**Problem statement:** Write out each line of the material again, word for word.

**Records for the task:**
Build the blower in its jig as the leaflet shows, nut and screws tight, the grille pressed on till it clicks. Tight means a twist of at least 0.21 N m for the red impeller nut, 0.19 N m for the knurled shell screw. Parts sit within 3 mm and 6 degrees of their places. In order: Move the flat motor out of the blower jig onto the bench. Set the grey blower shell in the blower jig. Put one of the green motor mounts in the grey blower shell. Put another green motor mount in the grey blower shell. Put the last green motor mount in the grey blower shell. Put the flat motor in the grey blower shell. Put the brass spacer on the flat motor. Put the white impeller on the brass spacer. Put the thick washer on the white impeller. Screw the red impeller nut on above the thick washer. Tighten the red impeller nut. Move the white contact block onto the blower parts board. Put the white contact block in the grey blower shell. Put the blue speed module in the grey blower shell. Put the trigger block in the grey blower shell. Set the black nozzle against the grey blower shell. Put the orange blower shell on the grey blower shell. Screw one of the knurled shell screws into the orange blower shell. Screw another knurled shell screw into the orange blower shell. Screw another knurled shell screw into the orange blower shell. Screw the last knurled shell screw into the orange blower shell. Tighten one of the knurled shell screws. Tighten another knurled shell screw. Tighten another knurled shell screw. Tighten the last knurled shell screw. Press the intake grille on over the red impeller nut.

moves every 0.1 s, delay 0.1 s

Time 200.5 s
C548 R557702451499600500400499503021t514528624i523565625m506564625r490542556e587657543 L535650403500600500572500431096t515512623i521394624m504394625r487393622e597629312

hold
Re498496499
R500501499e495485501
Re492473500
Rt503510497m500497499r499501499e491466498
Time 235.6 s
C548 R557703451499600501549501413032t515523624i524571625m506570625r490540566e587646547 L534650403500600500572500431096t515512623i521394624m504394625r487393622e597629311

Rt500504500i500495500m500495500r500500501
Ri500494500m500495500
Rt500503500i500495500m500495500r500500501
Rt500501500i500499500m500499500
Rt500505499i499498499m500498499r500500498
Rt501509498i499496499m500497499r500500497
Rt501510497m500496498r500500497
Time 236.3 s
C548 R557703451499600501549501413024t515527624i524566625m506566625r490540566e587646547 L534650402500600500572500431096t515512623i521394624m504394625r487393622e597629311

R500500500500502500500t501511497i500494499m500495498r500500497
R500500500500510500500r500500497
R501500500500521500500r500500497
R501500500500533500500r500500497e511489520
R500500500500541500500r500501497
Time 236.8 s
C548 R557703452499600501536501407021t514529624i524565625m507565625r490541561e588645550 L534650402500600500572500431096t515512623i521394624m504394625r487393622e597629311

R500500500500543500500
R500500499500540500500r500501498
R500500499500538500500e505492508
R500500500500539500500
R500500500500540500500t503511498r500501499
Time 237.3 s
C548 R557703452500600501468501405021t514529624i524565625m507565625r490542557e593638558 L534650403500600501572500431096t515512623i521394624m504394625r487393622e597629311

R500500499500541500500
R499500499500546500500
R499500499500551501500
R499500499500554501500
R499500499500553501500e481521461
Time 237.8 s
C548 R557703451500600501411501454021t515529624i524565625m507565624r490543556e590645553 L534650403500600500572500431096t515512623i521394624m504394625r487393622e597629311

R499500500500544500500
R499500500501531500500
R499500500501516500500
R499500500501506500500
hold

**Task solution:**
Build the blower in its jig as the leaflet shows, nut and screws tight, the grille pressed on till it clicks. Tight means a twist of at least 0.21 N m for the red impeller nut, 0.19 N m for the knurled shell screw. Parts sit within 3 mm and 6 degrees of their places. In order: Move the flat motor out of the blower jig onto the bench. Set the grey blower shell in the blower jig. Put one of the green motor mounts in the grey blower shell. Put another green motor mount in the grey blower shell. Put the last green motor mount in the grey blower shell. Put the flat motor in the grey blower shell. Put the brass spacer on the flat motor. Put the white impeller on the brass spacer. Put the thick washer on the white impeller. Screw the red impeller nut on above the thick washer. Tighten the red impeller nut. Move the white contact block onto the blower parts board. Put the white contact block in the grey blower shell. Put the blue speed module in the grey blower shell. Put the trigger block in the grey blower shell. Set the black nozzle against the grey blower shell. Put the orange blower shell on the grey blower shell. Screw one of the knurled shell screws into the orange blower shell. Screw another knurled shell screw into the orange blower shell. Screw another knurled shell screw into the orange blower shell. Screw the last knurled shell screw into the orange blower shell. Tighten one of the knurled shell screws. Tighten another knurled shell screw. Tighten another knurled shell screw. Tighten the last knurled shell screw. Press the intake grille on over the red impeller nut.

moves every 0.1 s, delay 0.1 s

Time 200.5 s
C548 R557702451499600500400499503021t514528624i523565625m506564625r490542556e587657543 L535650403500600500572500431096t515512623i521394624m504394625r487393622e597629312

hold
Re498496499
R500501499e495485501
Re492473500
Rt503510497m500497499r499501499e491466498
Time 235.6 s
C548 R557703451499600501549501413032t515523624i524571625m506570625r490540566e587646547 L534650403500600500572500431096t515512623i521394624m504394625r487393622e597629311

Rt500504500i500495500m500495500r500500501
Ri500494500m500495500
Rt500503500i500495500m500495500r500500501
Rt500501500i500499500m500499500
Rt500505499i499498499m500498499r500500498
Rt501509498i499496499m500497499r500500497
Rt501510497m500496498r500500497
Time 236.3 s
C548 R557703451499600501549501413024t515527624i524566625m506566625r490540566e587646547 L534650402500600500572500431096t515512623i521394624m504394625r487393622e597629311

R500500500500502500500t501511497i500494499m500495498r500500497
R500500500500510500500r500500497
R501500500500521500500r500500497
R501500500500533500500r500500497e511489520
R500500500500541500500r500501497
Time 236.8 s
C548 R557703452499600501536501407021t514529624i524565625m507565625r490541561e588645550 L534650402500600500572500431096t515512623i521394624m504394625r487393622e597629311

R500500500500543500500
R500500499500540500500r500501498
R500500499500538500500e505492508
R500500500500539500500
R500500500500540500500t503511498r500501499
Time 237.3 s
C548 R557703452500600501468501405021t514529624i524565625m507565625r490542557e593638558 L534650403500600501572500431096t515512623i521394624m504394625r487393622e597629311

R500500499500541500500
R499500499500546500500
R499500499500551501500
R499500499500554501500
R499500499500553501500e481521461
Time 237.8 s
C548 R557703451500600501411501454021t515529624i524565625m507565624r490543556e590645553 L534650403500600500572500431096t515512623i521394624m504394625r487393622e597629311

R499500500500544500500
R499500500501531500500
R499500500501516500500
R499500500501506500500
hold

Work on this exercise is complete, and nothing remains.